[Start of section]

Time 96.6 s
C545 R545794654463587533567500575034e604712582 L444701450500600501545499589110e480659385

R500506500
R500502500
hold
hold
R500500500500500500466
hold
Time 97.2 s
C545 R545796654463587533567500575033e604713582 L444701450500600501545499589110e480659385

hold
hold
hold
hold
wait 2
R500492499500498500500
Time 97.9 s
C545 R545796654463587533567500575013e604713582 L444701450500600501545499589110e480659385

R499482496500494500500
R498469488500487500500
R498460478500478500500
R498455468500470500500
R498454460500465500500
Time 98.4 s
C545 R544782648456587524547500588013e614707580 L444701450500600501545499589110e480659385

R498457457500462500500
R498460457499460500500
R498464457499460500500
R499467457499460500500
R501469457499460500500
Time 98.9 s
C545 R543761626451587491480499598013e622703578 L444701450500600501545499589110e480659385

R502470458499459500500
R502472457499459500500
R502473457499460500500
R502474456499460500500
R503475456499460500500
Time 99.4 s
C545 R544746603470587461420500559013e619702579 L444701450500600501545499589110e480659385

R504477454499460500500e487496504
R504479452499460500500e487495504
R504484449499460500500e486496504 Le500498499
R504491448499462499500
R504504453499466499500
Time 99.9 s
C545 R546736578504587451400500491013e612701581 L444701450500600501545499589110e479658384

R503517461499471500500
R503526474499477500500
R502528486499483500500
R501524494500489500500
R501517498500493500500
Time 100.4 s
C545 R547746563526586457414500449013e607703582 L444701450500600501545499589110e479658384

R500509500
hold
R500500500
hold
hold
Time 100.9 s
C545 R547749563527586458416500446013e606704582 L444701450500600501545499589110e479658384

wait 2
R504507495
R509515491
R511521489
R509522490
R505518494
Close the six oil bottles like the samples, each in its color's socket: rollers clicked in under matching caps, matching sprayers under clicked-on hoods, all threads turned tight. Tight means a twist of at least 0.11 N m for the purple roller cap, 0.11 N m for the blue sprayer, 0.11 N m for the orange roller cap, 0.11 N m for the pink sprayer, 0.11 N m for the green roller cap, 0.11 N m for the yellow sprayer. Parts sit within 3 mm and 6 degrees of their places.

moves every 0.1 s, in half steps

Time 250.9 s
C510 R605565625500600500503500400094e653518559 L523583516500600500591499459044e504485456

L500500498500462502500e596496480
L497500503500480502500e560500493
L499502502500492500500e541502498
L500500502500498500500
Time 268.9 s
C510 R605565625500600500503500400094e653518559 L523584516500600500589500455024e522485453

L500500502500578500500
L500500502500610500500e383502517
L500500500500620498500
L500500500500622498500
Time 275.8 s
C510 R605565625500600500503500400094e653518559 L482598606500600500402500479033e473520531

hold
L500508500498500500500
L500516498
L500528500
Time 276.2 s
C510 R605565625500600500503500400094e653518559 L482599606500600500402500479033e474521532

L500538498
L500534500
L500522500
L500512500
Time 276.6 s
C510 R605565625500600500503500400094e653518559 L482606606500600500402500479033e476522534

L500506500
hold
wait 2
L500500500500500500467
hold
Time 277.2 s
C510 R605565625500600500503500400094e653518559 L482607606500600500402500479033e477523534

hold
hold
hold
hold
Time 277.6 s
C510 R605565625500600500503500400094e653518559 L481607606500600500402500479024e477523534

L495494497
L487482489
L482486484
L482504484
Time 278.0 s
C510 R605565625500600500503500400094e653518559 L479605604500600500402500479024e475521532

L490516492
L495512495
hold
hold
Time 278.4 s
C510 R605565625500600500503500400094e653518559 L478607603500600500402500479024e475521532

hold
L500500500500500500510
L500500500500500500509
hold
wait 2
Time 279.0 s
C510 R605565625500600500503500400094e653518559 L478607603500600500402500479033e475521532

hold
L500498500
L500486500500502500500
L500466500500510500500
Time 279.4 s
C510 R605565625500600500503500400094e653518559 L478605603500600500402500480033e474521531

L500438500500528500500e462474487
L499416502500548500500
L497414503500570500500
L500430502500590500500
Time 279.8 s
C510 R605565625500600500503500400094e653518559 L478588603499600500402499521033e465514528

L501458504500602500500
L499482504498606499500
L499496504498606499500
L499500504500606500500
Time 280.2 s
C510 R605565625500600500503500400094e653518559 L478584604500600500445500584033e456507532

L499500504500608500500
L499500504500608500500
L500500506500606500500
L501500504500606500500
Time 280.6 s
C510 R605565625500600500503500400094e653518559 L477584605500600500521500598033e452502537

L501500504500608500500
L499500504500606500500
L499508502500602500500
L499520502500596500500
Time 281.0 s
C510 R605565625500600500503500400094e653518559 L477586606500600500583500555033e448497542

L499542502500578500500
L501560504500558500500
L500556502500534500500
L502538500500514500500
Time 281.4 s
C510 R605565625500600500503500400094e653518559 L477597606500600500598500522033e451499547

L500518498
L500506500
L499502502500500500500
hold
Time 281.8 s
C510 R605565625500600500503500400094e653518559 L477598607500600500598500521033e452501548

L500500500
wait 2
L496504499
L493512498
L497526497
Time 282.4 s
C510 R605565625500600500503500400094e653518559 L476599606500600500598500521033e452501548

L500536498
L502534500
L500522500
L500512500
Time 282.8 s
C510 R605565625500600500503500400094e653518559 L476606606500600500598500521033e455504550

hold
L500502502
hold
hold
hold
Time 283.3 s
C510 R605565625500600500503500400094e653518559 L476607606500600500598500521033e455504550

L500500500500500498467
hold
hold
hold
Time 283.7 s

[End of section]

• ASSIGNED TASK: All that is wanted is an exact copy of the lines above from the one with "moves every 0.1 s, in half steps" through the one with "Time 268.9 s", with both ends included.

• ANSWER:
moves every 0.1 s, in half steps

Time 250.9 s
C510 R605565625500600500503500400094e653518559 L523583516500600500591499459044e504485456

L500500498500462502500e596496480
L497500503500480502500e560500493
L499502502500492500500e541502498
L500500502500498500500
Time 268.9 s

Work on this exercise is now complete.